『誰が音楽をタダにした?』巨大産業をぶっ潰した男たち
文字数 1,205文字
/スティーヴン ウィット (著), 関 美和 (翻訳)
今ではもう信じられないことですけれども、むかしむかし、音楽は有料でした。
CDに入った数曲が数千円って金額でCDショップに並んでいたわけです。さらにその昔はレコードなんてのもあったわけで。
誰もインターネットなんてしていないし(そもそもないし)、携帯音楽プレイヤーはカセットに録音したウォークマンで低音質のモノを聞くのが若者の流行り。なんて時代があったわけです。
そんな時代からちょっとだけ現代に近寄ったころ、ナップスターというネットサービスが表れ、音楽がいくらでも無料でネットからダウンロードできる時代がやってきます。

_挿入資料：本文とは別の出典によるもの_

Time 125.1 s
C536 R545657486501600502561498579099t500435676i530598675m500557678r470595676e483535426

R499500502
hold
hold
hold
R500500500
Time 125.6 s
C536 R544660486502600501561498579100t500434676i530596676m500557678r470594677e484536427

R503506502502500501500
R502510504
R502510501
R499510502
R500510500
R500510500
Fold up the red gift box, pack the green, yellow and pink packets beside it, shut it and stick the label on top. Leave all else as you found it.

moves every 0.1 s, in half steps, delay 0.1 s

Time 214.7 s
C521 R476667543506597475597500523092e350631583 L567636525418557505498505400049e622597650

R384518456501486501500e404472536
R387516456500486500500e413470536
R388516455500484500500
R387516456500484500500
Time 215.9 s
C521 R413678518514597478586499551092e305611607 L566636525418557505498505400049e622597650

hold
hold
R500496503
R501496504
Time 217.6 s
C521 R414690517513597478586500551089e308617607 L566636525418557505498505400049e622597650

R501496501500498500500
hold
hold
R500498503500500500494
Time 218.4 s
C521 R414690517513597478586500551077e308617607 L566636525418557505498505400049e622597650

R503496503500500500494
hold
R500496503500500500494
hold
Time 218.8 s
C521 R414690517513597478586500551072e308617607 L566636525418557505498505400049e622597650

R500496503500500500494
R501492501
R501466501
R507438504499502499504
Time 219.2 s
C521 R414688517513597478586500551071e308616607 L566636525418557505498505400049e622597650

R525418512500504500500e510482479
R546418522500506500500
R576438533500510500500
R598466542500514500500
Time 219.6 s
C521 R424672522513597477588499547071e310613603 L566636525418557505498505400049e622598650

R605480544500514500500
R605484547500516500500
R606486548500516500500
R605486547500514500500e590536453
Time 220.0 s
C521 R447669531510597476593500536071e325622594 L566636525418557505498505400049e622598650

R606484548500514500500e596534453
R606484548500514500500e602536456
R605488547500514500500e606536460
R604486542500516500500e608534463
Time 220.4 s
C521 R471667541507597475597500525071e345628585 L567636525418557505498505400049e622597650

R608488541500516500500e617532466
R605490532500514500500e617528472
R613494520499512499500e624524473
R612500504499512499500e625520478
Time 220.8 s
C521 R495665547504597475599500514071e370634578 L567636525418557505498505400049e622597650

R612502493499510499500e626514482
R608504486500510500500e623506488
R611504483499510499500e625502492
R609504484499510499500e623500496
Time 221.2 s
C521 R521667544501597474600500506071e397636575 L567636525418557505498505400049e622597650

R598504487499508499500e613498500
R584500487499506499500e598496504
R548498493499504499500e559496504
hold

著者は、そんな、あらゆる音楽はネットから自由にダウンロードできるのがあたりまえ世代の真っただ中で、「そういえばこの音楽たちはいったいどこからやってくるんだろう?」と疑問を持ち、追跡を始めるのでした。
そもそも最初は有料だったはずの音楽は、誰かがCDを買ってデータ化してネットに流しているわけですが、いったいなぜ? 誰が? と疑問をもったのですね。
そして、探しつづけるうちにどんどんと深みにハマっていきますw
実をいうとナップスター以前から音楽データはネットに存在していました。ナップスターはそれをリストアップして普通の人が共有できる仕組みをつくっただけです。では、その元データはだれが?
追いかけていってみると、なんと、インターネットのなかに、まだ発売前のCDを次々と入手してリッピングする秘密組織が浮かび上がってきます。そして、さらには世界中の音楽データのほとんどはあるたった一人がリークしていたという事実にたどり着いてしまいます。
物語(ノンフィクションなんですけど)は、このリーク犯と、高度に組織化された秘密グループと、それを追う音楽権利団体、警察にFBI、そして、そもそも音楽をデータ化し圧縮する技術、mp3を開発したエンジニアたちのストーリーが交互にくみあわさり、インターネット技術の進歩もかぶさって、事実とは思えないほどドラマチックに、(ワクワクというのもちょっとアレですが、)けっこうハラハラドキドキに進行します。
音楽ファンはもちろん、著作権や、現代の版権・権利ビジネスに興味のある方にはちょーおすすめ。
読んでみて、ネット社会における価値ってそもそもなんでしょう? なんて、いろいろと考えさせられてしまうのです。
♪ほんとうですよ~ しんじないかも~ しれないー けーれーどー♪ ※
なんて、まるでひとみちゃんのように謎歌をついつい歌いたくなりますが、これホントなんですねえ。すごいですねえ。